The range of electric scooters is affected by more external factors than any other performance feature.
The short answer is that the stated range of an e-scooter is usually the range achievable in IDEAL conditions. This is not a ploy to over-market or short-change the scooter buyer. The manufacturer has to control the conditions for range testing and specify them in order to publish range information that is meaningful.
A responsible manufacturer will clearly state the conditions and circumstances which result in the range they specify. A good example is the recently released Inmotion V10 electric unicycle (EUC). The published range of the V10 is “~70km”. The manufacturer is even careful enough to use the “~” symbol to indicate that this is an approximation. This range is said to be achievable under these conditions:
They have even gone as far as to declare in advance that “riding habit, environment, temp, road condition, load and other factors will affect the range”. This careful and clear treatment of range may have something to do with the intense competition between EUC manufacturers at the time this article is being written. EUC makers are launching a number of new high-end machines at this time and are vying for attention from riders who care very much about performance.
Many electric scooter manufacturers spare the consumer such details, and simply publish a single figure for the range. This can lead to customer dissatisfaction when customers take the range at face value.
In this article, we will show you how battery range can be calculated, and more importantly, what factors suck the life out of your battery, so you can avoid them and maximize your range.
The battery capacity of your scooter is analogous to the size of the fuel tank in a car. The more fuel you can carry, the longer the drive you can get. The motor will be like the engine displacement of a car: the larger it is, the more powerful but power-hungry it will be.
With some basic arithmetic and high school physics, we can calculate the theoretical range based on the specifications of the battery and motor.
Above: It is possible to calculate the range once we know the scooter specifications like battery capacity and motor power.

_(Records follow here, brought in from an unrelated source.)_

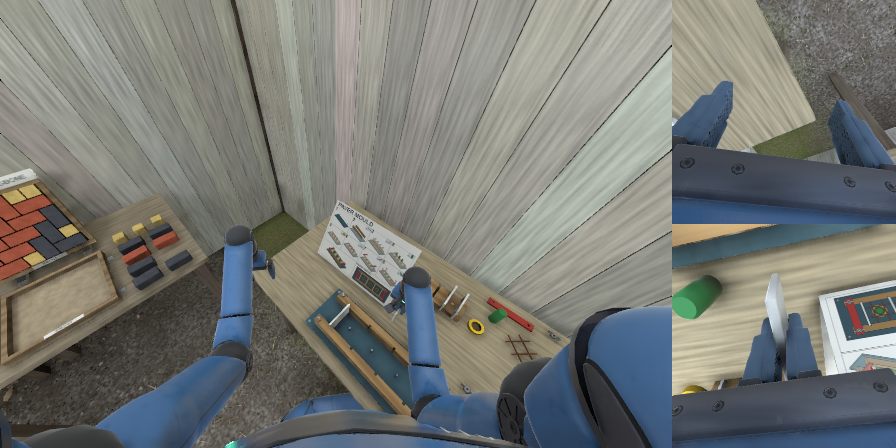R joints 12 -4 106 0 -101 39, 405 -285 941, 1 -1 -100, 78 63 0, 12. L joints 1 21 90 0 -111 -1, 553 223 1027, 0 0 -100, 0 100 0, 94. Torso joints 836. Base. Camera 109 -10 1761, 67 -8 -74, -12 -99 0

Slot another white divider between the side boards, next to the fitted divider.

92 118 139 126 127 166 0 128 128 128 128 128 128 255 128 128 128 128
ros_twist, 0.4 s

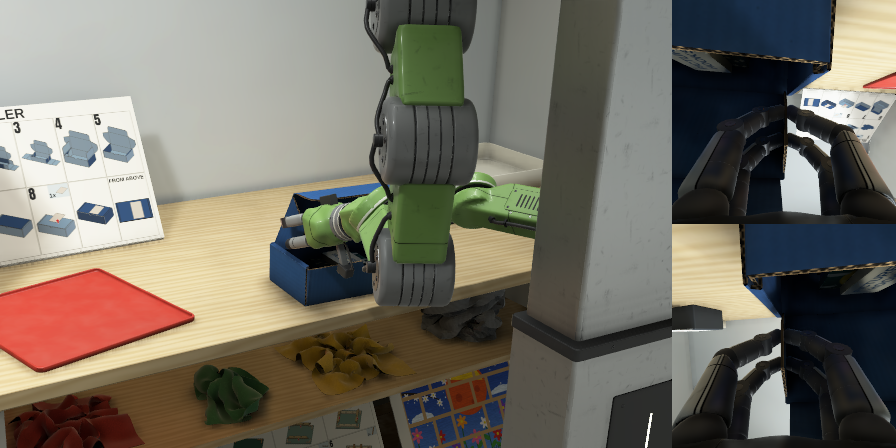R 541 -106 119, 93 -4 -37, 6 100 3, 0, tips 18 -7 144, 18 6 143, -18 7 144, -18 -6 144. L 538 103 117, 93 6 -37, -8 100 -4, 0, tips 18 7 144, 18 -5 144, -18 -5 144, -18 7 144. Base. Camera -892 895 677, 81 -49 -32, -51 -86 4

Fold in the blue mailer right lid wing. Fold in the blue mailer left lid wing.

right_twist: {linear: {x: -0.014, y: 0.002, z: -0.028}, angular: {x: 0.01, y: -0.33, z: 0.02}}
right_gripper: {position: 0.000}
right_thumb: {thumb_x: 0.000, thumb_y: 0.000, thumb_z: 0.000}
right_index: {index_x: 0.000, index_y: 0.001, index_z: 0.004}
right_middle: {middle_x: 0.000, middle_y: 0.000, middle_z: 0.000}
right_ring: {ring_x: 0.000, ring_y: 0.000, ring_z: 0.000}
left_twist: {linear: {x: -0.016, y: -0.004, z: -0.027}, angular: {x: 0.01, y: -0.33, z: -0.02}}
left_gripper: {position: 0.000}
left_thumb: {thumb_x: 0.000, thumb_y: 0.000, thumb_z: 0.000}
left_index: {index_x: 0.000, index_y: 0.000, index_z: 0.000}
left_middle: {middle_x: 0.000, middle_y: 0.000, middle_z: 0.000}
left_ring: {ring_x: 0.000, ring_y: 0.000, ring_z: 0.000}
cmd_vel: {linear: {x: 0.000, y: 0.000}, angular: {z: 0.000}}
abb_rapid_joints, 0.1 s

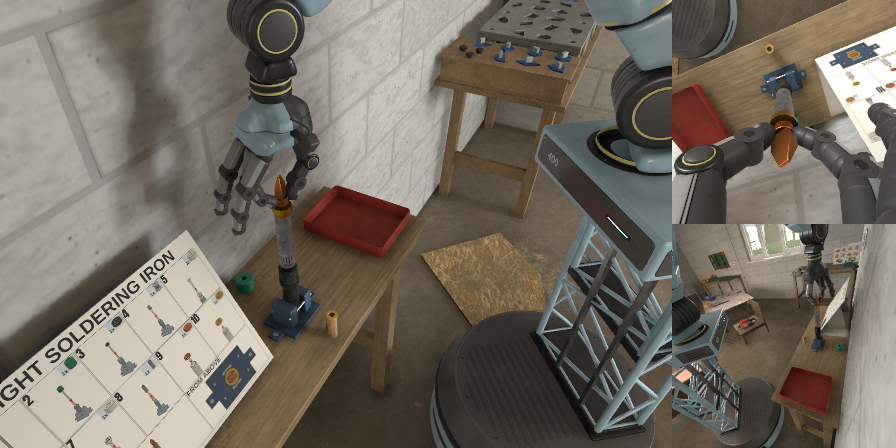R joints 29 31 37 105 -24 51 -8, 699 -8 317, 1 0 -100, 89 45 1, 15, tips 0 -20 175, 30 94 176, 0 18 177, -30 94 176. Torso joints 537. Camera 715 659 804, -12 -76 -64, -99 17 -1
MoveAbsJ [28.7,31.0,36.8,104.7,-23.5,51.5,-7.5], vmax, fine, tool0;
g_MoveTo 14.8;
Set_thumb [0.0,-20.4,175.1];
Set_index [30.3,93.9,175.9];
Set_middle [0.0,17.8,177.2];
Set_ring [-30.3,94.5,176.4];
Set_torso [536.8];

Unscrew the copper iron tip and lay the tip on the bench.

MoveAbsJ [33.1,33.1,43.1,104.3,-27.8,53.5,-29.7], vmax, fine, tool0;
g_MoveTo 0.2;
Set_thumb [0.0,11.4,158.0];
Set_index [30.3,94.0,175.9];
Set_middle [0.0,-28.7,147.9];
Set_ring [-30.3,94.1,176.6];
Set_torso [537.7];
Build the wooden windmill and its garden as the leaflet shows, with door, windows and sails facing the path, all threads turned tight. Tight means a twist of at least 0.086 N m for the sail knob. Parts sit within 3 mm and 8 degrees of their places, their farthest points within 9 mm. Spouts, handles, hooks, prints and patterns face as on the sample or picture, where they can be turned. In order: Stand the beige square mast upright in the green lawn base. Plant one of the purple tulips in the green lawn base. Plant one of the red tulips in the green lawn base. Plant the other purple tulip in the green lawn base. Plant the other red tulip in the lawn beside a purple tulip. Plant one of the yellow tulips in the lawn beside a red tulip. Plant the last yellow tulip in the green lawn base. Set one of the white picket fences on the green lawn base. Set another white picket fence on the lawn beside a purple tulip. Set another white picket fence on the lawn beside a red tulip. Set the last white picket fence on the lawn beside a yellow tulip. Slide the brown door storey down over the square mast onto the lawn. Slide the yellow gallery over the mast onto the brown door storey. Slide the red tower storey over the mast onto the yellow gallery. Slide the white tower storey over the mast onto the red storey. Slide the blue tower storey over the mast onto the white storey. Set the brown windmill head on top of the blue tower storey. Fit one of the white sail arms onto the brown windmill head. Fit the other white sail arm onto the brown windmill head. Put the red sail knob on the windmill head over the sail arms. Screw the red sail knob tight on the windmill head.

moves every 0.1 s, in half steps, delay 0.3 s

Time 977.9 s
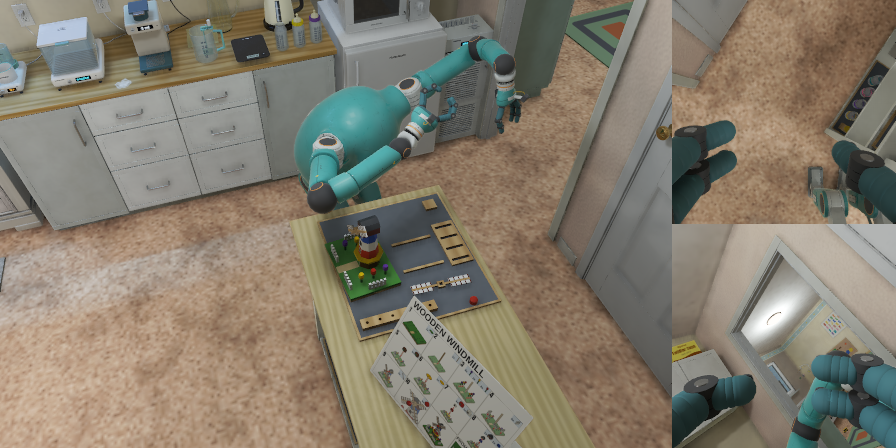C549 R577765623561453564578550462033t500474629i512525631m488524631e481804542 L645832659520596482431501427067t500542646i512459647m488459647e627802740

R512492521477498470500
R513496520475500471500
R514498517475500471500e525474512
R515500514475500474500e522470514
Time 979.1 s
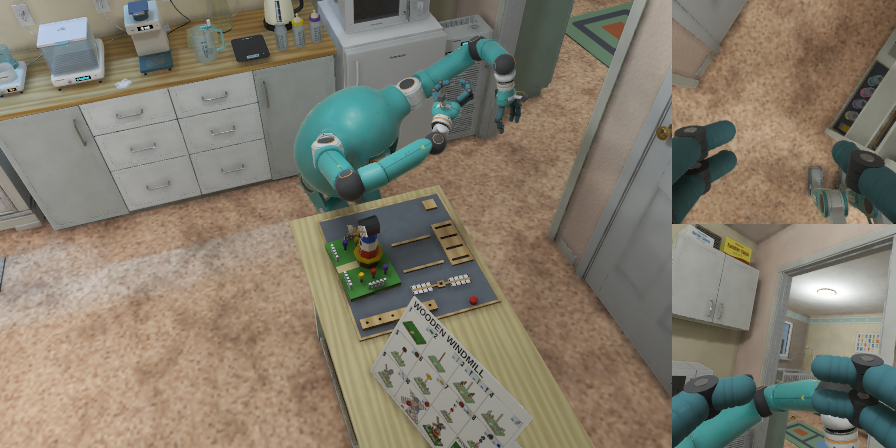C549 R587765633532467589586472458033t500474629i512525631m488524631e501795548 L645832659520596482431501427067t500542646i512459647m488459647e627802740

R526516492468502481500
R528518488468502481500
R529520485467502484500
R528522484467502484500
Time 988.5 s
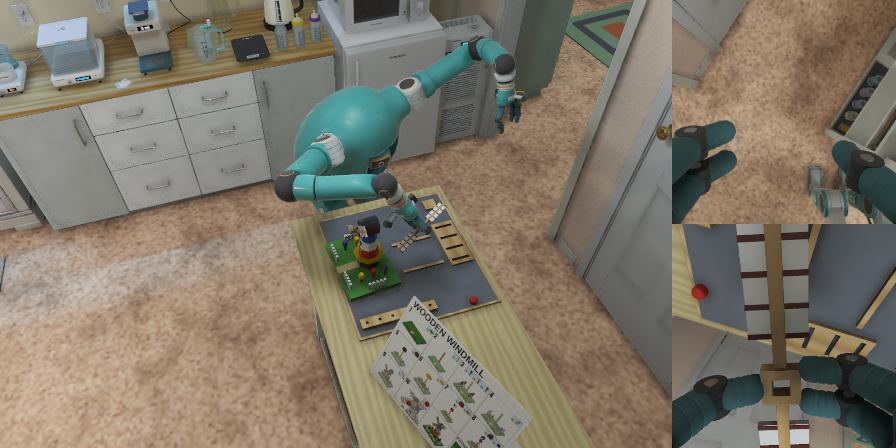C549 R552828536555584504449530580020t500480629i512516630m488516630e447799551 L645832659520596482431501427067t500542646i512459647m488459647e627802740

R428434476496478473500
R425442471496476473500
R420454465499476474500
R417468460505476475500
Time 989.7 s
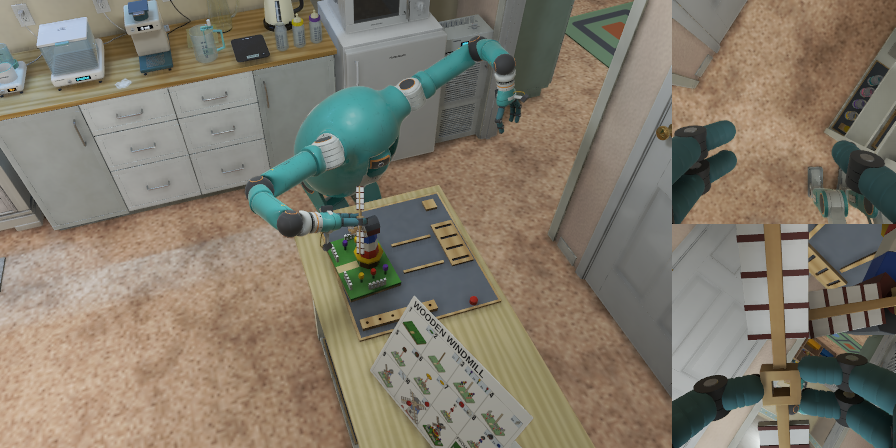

Let’s say we want to calculate the range of a typical medium-sized electric scooter with these specifications:
The first formula is something we all know:
DISTANCE (Km) = SPEED (Km/hr) x TIME (hr)
This formula says that if we know the speed we ride at, (let’s assume we ride at a consistent speed,) and the duration the scooter can sustain this speed until the battery runs out, we can calculate the distance it can travel.
For the SPEED, we will use the highest possible speed at which we can ride the e-scooter. The speed limit for Personal Mobility Devices (PMD) in Singapore, where this article is written, is 25km/hr. So let’s use this figure for speed.
For TIME, we can calculate it from the battery capacity and motor power.
To do this, we need to figure out the battery capacity. This is measured in Watt-hour (Wh), the energy (in Watts) it can deliver in one hour.
Watt-hour (Wh) = Ampere-Hour (Ah) x Voltage (V)
So the capacity of our battery is 10.5Ah x 36V = 378Wh
Knowing the amount of energy in the battery, and knowing the power (and hence consumption) of the motor, we can now calculate how long it will take for our motor to burn through this energy:
TIME (hr) = Battery capacity / Power consumption = 378Wh / 250W = 1.512 hr
Now we have the SPEED and TIME to put into our first formula:
DISTANCE = SPEED x TIME = 25 Km/hr x 1.512hr = 37.8 km.
So in theory and on paper, your scooter can carry you for 37.8 km before its battery is fully depleted.
* Note: some manufacturers indicate peak power instead of nominal (average) power. If both figures are indicated, use nominal power for a conservative calculation.
Above: understanding your e-scooter range and knowing what affects it reduces the chances of you running out of battery and getting stranded.
In practice, however, the range story doesn’t end here. Because the calculation so far has only considered the characteristics of the battery and motor. We have not taken into consideration the rider, riding conditions and other factors in the calculations.
Let’s find out in detail the factors that have a negative effect on range, and what you can do about them to squeeze the maximum mileage out of your e-scooter.
Broadly speaking, these conditions or actions compromise range:
Let’s look into each one in detail.
Above: lightweight e-scooters like the Inokim Mini work best with lightweight riders.
It is common sense that an electric scooter will have to work harder to move a heavier rider compared to a lighter one.
All electric scooters have an indication for the maximum safe payload. Most are rated at 100 Kg, with some larger models at 120 Kg. Some high end or heavy-duty models carry as much as 150 kg. The maximum load is not the same as the optimum load. It’s a common practice for electric scooters makers in the market today to use a rider weight load of about 75 Kg for performance tests. This is understandable because 75 Kg is roughly the weight of an average healthy adult male.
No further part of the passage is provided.